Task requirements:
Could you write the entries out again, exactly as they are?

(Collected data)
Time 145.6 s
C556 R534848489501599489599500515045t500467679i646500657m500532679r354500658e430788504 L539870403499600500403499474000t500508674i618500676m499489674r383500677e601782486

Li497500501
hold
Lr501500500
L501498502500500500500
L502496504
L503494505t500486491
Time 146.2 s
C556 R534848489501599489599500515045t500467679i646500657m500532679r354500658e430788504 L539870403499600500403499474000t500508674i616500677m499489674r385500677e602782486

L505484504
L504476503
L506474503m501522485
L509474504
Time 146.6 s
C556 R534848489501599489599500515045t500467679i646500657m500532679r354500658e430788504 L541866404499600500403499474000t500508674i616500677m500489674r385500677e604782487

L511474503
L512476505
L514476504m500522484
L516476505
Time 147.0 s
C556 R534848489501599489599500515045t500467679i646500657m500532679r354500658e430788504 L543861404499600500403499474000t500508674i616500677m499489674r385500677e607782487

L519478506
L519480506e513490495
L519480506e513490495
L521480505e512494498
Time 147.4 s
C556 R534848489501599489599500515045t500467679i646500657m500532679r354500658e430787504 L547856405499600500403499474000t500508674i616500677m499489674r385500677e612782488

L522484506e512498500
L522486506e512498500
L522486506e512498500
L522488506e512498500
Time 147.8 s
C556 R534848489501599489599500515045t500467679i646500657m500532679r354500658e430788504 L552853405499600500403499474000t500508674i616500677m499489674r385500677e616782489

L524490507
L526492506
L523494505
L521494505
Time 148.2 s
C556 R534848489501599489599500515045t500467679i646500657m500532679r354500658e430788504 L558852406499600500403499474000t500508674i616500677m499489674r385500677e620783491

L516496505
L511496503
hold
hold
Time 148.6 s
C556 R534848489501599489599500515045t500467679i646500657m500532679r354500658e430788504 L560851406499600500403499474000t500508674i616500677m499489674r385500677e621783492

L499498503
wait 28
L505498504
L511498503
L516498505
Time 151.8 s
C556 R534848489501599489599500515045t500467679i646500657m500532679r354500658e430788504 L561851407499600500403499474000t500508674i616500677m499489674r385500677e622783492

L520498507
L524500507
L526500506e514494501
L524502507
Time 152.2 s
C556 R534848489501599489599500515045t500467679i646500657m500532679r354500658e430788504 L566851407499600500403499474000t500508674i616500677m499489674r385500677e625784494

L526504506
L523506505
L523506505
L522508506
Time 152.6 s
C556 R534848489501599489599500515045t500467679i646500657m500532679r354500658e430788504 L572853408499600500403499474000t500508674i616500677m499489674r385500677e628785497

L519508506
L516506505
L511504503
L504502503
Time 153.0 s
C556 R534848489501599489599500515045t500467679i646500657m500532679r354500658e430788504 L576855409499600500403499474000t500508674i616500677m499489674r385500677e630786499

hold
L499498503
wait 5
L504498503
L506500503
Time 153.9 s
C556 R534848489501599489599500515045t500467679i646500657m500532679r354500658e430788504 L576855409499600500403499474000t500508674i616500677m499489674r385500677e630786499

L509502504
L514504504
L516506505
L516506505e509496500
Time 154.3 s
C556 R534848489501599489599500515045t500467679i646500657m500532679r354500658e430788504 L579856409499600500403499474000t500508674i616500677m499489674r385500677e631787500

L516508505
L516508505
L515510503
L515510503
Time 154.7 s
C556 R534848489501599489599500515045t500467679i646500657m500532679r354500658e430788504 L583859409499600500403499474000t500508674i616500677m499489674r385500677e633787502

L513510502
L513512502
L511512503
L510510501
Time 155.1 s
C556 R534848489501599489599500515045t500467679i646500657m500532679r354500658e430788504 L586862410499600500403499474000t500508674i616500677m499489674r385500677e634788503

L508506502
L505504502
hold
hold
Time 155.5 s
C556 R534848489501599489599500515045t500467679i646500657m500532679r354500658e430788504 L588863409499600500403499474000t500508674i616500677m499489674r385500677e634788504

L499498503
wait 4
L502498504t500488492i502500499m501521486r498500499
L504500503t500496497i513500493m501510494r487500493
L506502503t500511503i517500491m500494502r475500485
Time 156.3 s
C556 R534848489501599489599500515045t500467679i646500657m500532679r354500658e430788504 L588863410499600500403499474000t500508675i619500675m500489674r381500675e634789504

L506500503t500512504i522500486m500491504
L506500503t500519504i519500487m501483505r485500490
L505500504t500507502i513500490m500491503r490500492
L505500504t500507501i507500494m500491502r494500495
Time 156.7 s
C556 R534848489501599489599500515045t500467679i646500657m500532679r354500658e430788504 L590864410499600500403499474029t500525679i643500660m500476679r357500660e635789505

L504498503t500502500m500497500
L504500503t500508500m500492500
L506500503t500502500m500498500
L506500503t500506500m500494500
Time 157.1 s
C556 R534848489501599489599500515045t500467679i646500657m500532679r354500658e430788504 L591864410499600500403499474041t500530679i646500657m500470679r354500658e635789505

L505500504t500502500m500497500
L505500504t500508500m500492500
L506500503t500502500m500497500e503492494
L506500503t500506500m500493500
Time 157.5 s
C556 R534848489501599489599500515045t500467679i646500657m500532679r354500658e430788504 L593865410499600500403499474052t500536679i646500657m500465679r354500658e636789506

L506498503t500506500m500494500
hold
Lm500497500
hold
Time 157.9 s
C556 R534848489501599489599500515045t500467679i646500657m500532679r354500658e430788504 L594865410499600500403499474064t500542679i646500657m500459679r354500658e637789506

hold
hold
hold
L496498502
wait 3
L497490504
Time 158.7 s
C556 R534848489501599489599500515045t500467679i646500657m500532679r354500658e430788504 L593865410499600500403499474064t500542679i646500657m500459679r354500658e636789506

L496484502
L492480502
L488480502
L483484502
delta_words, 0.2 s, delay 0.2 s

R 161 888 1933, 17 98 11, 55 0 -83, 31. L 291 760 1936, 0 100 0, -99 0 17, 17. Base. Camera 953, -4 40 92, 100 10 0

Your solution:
Time 145.6 s
C556 R534848489501599489599500515045t500467679i646500657m500532679r354500658e430788504 L539870403499600500403499474000t500508674i618500676m499489674r383500677e601782486

Li497500501
hold
Lr501500500
L501498502500500500500
L502496504
L503494505t500486491
Time 146.2 s
C556 R534848489501599489599500515045t500467679i646500657m500532679r354500658e430788504 L539870403499600500403499474000t500508674i616500677m499489674r385500677e602782486

L505484504
L504476503
L506474503m501522485
L509474504
Time 146.6 s
C556 R534848489501599489599500515045t500467679i646500657m500532679r354500658e430788504 L541866404499600500403499474000t500508674i616500677m500489674r385500677e604782487

L511474503
L512476505
L514476504m500522484
L516476505
Time 147.0 s
C556 R534848489501599489599500515045t500467679i646500657m500532679r354500658e430788504 L543861404499600500403499474000t500508674i616500677m499489674r385500677e607782487

L519478506
L519480506e513490495
L519480506e513490495
L521480505e512494498
Time 147.4 s
C556 R534848489501599489599500515045t500467679i646500657m500532679r354500658e430787504 L547856405499600500403499474000t500508674i616500677m499489674r385500677e612782488

L522484506e512498500
L522486506e512498500
L522486506e512498500
L522488506e512498500
Time 147.8 s
C556 R534848489501599489599500515045t500467679i646500657m500532679r354500658e430788504 L552853405499600500403499474000t500508674i616500677m499489674r385500677e616782489

L524490507
L526492506
L523494505
L521494505
Time 148.2 s
C556 R534848489501599489599500515045t500467679i646500657m500532679r354500658e430788504 L558852406499600500403499474000t500508674i616500677m499489674r385500677e620783491

L516496505
L511496503
hold
hold
Time 148.6 s
C556 R534848489501599489599500515045t500467679i646500657m500532679r354500658e430788504 L560851406499600500403499474000t500508674i616500677m499489674r385500677e621783492

L499498503
wait 28
L505498504
L511498503
L516498505
Time 151.8 s
C556 R534848489501599489599500515045t500467679i646500657m500532679r354500658e430788504 L561851407499600500403499474000t500508674i616500677m499489674r385500677e622783492

L520498507
L524500507
L526500506e514494501
L524502507
Time 152.2 s
C556 R534848489501599489599500515045t500467679i646500657m500532679r354500658e430788504 L566851407499600500403499474000t500508674i616500677m499489674r385500677e625784494

L526504506
L523506505
L523506505
L522508506
Time 152.6 s
C556 R534848489501599489599500515045t500467679i646500657m500532679r354500658e430788504 L572853408499600500403499474000t500508674i616500677m499489674r385500677e628785497

L519508506
L516506505
L511504503
L504502503
Time 153.0 s
C556 R534848489501599489599500515045t500467679i646500657m500532679r354500658e430788504 L576855409499600500403499474000t500508674i616500677m499489674r385500677e630786499

hold
L499498503
wait 5
L504498503
L506500503
Time 153.9 s
C556 R534848489501599489599500515045t500467679i646500657m500532679r354500658e430788504 L576855409499600500403499474000t500508674i616500677m499489674r385500677e630786499

L509502504
L514504504
L516506505
L516506505e509496500
Time 154.3 s
C556 R534848489501599489599500515045t500467679i646500657m500532679r354500658e430788504 L579856409499600500403499474000t500508674i616500677m499489674r385500677e631787500

L516508505
L516508505
L515510503
L515510503
Time 154.7 s
C556 R534848489501599489599500515045t500467679i646500657m500532679r354500658e430788504 L583859409499600500403499474000t500508674i616500677m499489674r385500677e633787502

L513510502
L513512502
L511512503
L510510501
Time 155.1 s
C556 R534848489501599489599500515045t500467679i646500657m500532679r354500658e430788504 L586862410499600500403499474000t500508674i616500677m499489674r385500677e634788503

L508506502
L505504502
hold
hold
Time 155.5 s
C556 R534848489501599489599500515045t500467679i646500657m500532679r354500658e430788504 L588863409499600500403499474000t500508674i616500677m499489674r385500677e634788504

L499498503
wait 4
L502498504t500488492i502500499m501521486r498500499
L504500503t500496497i513500493m501510494r487500493
L506502503t500511503i517500491m500494502r475500485
Time 156.3 s
C556 R534848489501599489599500515045t500467679i646500657m500532679r354500658e430788504 L588863410499600500403499474000t500508675i619500675m500489674r381500675e634789504

L506500503t500512504i522500486m500491504
L506500503t500519504i519500487m501483505r485500490
L505500504t500507502i513500490m500491503r490500492
L505500504t500507501i507500494m500491502r494500495
Time 156.7 s
C556 R534848489501599489599500515045t500467679i646500657m500532679r354500658e430788504 L590864410499600500403499474029t500525679i643500660m500476679r357500660e635789505

L504498503t500502500m500497500
L504500503t500508500m500492500
L506500503t500502500m500498500
L506500503t500506500m500494500
Time 157.1 s
C556 R534848489501599489599500515045t500467679i646500657m500532679r354500658e430788504 L591864410499600500403499474041t500530679i646500657m500470679r354500658e635789505

L505500504t500502500m500497500
L505500504t500508500m500492500
L506500503t500502500m500497500e503492494
L506500503t500506500m500493500
Time 157.5 s
C556 R534848489501599489599500515045t500467679i646500657m500532679r354500658e430788504 L593865410499600500403499474052t500536679i646500657m500465679r354500658e636789506

L506498503t500506500m500494500
hold
Lm500497500
hold
Time 157.9 s
C556 R534848489501599489599500515045t500467679i646500657m500532679r354500658e430788504 L594865410499600500403499474064t500542679i646500657m500459679r354500658e637789506

hold
hold
hold
L496498502
wait 3
L497490504
Time 158.7 s
C556 R534848489501599489599500515045t500467679i646500657m500532679r354500658e430788504 L593865410499600500403499474064t500542679i646500657m500459679r354500658e636789506

L496484502
L492480502
L488480502
L483484502
delta_words, 0.2 s, delay 0.2 s

R 161 888 1933, 17 98 11, 55 0 -83, 31. L 291 760 1936, 0 100 0, -99 0 17, 17. Base. Camera 953, -4 40 92, 100 10 0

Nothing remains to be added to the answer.